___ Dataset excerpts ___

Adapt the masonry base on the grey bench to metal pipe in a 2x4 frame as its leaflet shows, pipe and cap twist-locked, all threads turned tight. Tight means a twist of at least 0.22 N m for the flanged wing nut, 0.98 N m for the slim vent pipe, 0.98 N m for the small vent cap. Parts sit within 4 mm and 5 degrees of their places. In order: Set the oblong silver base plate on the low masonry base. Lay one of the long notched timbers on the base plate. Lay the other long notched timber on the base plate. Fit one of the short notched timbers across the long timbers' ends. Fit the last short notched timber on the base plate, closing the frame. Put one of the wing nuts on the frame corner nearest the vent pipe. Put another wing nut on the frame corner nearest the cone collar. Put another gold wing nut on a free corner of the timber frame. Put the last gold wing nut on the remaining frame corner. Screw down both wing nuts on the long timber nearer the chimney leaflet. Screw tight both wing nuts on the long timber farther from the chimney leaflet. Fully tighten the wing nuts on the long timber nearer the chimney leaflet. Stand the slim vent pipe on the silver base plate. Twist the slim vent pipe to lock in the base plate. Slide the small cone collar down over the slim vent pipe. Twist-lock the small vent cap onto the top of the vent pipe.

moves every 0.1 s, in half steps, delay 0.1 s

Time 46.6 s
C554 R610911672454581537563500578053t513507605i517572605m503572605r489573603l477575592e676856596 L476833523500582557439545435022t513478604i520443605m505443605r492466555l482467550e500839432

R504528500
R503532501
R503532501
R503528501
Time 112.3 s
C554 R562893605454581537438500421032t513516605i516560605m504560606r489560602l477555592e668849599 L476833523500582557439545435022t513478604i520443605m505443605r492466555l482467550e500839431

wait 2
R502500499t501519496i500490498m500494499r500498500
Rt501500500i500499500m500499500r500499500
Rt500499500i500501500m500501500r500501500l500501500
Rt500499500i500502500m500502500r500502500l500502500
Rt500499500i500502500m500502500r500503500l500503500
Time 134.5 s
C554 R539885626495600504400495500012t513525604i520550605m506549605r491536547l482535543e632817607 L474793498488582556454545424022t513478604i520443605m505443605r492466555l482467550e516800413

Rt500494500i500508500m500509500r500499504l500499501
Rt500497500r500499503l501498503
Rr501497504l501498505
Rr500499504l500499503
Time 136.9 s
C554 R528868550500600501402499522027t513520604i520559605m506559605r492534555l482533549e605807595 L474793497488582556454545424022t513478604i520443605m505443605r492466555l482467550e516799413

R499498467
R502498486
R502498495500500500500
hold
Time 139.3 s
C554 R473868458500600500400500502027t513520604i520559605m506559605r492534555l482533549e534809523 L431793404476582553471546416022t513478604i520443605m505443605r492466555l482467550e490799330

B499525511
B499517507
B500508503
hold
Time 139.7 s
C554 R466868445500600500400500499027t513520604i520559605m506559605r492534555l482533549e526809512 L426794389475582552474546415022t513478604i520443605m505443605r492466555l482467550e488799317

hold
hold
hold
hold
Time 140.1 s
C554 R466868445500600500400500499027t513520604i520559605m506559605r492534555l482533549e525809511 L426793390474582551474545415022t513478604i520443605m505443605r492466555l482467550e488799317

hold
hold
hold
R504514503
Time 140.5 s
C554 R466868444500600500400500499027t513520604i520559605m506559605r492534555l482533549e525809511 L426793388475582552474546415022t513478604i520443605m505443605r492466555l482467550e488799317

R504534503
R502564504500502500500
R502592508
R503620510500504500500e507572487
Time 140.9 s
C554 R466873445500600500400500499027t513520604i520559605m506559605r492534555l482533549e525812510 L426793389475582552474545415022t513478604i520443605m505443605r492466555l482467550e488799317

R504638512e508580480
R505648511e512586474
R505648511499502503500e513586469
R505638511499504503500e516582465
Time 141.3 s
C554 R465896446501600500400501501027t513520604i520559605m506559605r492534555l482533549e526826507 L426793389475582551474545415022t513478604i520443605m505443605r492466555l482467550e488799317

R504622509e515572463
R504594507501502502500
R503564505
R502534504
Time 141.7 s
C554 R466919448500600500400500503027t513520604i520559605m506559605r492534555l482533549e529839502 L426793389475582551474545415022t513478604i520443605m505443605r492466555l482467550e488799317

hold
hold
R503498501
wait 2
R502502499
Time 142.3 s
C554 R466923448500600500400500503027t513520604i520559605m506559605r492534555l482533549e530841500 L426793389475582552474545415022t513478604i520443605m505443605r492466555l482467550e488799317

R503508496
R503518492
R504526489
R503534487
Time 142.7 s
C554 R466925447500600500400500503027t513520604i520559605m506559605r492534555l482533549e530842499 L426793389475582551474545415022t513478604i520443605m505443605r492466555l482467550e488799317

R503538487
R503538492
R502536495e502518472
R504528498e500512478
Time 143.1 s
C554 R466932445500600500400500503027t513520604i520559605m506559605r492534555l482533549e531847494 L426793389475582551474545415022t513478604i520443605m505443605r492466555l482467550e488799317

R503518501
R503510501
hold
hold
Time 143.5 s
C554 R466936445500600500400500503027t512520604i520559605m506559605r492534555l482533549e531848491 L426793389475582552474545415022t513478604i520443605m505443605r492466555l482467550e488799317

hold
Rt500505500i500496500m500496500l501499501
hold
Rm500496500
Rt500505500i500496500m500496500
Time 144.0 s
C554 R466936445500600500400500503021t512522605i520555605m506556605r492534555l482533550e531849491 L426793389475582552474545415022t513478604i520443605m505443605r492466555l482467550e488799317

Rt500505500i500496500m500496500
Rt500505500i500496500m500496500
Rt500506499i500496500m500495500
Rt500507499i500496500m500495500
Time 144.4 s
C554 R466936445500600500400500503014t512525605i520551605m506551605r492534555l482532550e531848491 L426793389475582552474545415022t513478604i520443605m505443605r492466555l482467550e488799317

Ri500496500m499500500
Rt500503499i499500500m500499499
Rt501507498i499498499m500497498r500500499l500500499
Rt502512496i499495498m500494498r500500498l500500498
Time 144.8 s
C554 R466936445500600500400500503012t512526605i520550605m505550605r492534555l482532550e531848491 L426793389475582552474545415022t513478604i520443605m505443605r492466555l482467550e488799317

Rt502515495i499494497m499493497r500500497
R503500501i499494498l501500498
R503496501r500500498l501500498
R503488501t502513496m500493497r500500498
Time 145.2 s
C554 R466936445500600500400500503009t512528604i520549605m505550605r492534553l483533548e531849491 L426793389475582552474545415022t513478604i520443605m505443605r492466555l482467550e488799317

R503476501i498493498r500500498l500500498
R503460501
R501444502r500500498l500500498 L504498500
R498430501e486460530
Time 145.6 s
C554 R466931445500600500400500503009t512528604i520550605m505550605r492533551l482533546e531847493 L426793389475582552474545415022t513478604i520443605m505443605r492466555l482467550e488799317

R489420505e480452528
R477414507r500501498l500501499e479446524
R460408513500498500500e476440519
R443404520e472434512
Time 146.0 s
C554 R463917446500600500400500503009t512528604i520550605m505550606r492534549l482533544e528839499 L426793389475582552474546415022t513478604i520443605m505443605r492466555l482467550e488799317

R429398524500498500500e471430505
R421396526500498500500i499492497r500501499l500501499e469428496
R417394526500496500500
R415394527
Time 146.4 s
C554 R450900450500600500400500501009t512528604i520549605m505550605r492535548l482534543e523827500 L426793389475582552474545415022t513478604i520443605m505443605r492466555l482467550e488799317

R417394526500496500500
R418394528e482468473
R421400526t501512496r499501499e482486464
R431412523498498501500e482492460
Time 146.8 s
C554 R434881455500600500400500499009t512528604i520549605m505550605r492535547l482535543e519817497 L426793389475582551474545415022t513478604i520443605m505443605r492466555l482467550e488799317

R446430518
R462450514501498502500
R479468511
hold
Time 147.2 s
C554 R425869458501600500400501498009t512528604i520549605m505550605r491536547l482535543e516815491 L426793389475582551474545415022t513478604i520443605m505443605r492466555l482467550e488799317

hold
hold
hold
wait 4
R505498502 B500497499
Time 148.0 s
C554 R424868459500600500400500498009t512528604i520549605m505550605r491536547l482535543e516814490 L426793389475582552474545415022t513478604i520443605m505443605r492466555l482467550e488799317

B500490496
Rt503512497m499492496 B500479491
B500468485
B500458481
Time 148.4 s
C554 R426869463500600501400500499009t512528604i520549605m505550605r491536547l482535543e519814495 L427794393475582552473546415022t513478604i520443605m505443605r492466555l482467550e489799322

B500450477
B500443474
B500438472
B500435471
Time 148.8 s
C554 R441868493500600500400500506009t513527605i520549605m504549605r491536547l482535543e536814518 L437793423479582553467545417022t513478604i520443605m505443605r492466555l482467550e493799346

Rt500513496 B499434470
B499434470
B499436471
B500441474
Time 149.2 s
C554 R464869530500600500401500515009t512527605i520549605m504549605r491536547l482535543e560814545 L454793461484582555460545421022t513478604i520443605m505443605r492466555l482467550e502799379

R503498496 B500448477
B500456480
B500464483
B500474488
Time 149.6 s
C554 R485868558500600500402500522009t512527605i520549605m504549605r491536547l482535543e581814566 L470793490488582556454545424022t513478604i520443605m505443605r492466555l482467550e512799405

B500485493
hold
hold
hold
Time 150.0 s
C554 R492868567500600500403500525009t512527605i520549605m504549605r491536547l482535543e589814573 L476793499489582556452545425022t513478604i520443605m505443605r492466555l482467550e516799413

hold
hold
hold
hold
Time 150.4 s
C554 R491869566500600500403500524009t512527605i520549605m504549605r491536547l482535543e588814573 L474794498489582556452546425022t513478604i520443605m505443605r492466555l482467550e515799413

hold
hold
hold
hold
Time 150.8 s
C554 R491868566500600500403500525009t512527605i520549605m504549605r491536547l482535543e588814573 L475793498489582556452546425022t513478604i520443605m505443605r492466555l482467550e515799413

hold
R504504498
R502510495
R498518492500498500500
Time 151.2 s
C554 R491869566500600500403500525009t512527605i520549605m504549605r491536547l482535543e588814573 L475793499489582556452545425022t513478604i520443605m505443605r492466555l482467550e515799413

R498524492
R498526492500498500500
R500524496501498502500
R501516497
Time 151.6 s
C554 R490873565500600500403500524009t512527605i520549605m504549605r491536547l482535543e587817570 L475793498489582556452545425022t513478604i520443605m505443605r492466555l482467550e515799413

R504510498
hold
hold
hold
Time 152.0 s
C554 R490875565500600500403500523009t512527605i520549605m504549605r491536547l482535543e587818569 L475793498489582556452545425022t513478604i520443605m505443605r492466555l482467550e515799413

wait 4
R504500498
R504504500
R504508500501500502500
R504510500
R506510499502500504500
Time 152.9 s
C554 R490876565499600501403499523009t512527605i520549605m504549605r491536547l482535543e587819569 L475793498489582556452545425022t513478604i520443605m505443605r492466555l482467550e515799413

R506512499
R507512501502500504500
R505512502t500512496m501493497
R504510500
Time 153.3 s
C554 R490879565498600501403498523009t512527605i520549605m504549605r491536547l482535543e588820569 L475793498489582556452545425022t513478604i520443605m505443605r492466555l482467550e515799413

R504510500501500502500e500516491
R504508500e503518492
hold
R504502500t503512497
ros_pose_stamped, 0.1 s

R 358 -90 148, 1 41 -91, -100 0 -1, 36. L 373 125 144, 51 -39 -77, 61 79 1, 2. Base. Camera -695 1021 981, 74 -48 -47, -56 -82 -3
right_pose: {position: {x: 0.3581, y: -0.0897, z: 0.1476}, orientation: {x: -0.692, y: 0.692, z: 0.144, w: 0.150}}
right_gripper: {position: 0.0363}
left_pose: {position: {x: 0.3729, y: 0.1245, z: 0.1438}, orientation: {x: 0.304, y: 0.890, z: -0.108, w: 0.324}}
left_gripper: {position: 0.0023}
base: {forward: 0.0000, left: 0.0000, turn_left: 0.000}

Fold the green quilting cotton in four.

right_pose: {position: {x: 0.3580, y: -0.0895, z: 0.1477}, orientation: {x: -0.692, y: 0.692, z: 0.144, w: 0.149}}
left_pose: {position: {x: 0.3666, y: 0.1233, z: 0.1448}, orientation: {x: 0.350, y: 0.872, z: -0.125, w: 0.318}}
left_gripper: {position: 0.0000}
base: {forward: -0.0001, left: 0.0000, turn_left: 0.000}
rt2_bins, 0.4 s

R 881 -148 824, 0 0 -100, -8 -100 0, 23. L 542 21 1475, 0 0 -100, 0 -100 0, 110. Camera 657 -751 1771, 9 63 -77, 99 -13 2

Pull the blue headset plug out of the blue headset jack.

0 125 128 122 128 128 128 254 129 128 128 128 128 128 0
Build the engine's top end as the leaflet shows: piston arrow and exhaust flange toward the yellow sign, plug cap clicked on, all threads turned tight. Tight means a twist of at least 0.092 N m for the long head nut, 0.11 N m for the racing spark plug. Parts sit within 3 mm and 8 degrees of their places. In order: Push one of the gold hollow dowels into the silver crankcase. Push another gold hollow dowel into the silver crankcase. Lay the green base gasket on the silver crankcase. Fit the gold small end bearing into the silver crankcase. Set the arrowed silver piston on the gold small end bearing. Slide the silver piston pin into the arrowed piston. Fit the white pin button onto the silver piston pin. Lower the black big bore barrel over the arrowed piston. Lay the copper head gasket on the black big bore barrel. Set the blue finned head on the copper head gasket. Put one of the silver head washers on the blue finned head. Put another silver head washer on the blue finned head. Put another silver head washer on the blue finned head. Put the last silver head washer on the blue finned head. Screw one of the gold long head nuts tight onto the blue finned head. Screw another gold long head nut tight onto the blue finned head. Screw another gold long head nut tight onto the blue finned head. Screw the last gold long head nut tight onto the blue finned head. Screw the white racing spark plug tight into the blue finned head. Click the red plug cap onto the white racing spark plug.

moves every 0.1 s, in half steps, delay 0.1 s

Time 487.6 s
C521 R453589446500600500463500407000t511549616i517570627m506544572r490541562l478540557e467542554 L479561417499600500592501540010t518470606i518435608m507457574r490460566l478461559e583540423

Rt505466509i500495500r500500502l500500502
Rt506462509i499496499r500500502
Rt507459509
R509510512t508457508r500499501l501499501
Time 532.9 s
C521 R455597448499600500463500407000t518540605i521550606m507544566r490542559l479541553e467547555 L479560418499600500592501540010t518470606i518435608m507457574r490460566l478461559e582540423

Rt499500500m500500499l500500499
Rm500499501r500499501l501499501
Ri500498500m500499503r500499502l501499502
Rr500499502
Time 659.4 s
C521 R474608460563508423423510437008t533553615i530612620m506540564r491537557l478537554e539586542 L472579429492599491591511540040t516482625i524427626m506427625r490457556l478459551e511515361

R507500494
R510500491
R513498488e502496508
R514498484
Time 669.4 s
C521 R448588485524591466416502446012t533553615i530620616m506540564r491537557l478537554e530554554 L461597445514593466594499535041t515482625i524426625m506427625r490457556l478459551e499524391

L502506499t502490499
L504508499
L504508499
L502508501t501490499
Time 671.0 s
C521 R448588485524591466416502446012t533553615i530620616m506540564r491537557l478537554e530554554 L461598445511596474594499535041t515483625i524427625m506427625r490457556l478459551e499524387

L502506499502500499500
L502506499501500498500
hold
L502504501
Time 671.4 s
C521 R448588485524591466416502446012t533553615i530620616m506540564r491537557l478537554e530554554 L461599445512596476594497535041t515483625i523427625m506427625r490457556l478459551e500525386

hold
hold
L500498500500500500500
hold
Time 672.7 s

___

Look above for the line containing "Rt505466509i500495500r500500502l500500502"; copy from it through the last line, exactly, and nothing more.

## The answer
Rt505466509i500495500r500500502l500500502
Rt506462509i499496499r500500502
Rt507459509
R509510512t508457508r500499501l501499501
Time 532.9 s
C521 R455597448499600500463500407000t518540605i521550606m507544566r490542559l479541553e467547555 L479560418499600500592501540010t518470606i518435608m507457574r490460566l478461559e582540423

Rt499500500m500500499l500500499
Rm500499501r500499501l501499501
Ri500498500m500499503r500499502l501499502
Rr500499502
Time 659.4 s
C521 R474608460563508423423510437008t533553615i530612620m506540564r491537557l478537554e539586542 L472579429492599491591511540040t516482625i524427626m506427625r490457556l478459551e511515361

R507500494
R510500491
R513498488e502496508
R514498484
Time 669.4 s
C521 R448588485524591466416502446012t533553615i530620616m506540564r491537557l478537554e530554554 L461597445514593466594499535041t515482625i524426625m506427625r490457556l478459551e499524391

L502506499t502490499
L504508499
L504508499
L502508501t501490499
Time 671.0 s
C521 R448588485524591466416502446012t533553615i530620616m506540564r491537557l478537554e530554554 L461598445511596474594499535041t515483625i524427625m506427625r490457556l478459551e499524387

L502506499502500499500
L502506499501500498500
hold
L502504501
Time 671.4 s
C521 R448588485524591466416502446012t533553615i530620616m506540564r491537557l478537554e530554554 L461599445512596476594497535041t515483625i523427625m506427625r490457556l478459551e500525386

hold
hold
L500498500500500500500
hold
Time 672.7 s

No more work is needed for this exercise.